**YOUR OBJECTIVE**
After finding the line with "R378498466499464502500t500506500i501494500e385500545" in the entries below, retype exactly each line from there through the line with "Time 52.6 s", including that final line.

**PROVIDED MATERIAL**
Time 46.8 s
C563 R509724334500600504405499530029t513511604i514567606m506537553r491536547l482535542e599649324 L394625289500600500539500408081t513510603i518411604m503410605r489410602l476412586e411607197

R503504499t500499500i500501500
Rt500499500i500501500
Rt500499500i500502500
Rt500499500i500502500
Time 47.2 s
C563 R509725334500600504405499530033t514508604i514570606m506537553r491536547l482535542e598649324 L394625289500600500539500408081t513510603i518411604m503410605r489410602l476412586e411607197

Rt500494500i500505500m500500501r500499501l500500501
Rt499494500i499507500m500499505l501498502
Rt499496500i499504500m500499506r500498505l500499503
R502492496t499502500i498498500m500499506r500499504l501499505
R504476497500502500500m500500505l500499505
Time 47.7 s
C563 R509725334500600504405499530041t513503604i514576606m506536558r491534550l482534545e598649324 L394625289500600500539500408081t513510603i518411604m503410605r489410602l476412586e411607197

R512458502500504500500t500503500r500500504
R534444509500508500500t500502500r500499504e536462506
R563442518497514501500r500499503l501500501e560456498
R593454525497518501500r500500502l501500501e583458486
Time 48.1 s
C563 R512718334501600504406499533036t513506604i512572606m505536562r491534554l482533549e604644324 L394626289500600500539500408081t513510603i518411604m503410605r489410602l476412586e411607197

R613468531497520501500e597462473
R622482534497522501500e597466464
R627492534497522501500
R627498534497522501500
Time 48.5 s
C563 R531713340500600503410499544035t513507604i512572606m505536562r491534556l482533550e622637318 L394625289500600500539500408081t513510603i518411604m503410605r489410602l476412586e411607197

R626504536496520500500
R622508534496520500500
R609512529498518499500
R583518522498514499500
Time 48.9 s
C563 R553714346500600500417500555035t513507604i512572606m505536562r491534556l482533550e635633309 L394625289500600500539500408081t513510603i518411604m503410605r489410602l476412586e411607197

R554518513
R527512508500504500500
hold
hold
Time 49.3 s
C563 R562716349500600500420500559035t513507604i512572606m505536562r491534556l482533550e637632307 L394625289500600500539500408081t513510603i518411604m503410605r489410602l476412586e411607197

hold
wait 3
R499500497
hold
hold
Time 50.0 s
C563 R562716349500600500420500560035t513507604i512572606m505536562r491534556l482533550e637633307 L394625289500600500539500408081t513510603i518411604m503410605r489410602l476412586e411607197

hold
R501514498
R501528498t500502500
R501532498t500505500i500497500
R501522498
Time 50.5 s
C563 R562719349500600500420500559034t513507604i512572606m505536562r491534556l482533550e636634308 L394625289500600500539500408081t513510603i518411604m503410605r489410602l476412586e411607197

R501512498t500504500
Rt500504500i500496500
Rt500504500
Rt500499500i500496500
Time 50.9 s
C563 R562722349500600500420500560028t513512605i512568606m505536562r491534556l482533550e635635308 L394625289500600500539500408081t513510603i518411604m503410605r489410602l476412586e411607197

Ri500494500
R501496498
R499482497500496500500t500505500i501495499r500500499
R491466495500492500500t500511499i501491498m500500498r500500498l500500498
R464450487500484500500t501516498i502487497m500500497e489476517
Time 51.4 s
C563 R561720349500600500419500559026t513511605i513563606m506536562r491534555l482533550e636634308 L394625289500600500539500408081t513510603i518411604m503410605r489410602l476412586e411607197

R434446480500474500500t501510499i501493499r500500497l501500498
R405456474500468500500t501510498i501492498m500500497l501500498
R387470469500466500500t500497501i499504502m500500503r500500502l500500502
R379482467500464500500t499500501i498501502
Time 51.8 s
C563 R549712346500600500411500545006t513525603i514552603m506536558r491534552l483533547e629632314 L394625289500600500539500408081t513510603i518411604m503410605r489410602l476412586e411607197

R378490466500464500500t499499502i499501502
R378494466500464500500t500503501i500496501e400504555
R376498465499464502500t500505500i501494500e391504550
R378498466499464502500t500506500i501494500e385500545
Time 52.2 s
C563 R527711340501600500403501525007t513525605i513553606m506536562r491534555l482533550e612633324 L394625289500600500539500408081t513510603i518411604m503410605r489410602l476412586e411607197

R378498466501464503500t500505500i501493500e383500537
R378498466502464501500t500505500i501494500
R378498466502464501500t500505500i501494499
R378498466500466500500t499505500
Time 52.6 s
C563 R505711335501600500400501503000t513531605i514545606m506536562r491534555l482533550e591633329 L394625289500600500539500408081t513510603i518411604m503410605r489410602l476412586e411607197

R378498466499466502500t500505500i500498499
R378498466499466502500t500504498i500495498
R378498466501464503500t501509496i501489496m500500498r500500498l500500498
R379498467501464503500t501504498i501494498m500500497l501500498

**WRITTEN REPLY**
R378498466499464502500t500506500i501494500e385500545
Time 52.2 s
C563 R527711340501600500403501525007t513525605i513553606m506536562r491534555l482533550e612633324 L394625289500600500539500408081t513510603i518411604m503410605r489410602l476412586e411607197

R378498466501464503500t500505500i501493500e383500537
R378498466502464501500t500505500i501494500
R378498466502464501500t500505500i501494499
R378498466500466500500t499505500
Time 52.6 s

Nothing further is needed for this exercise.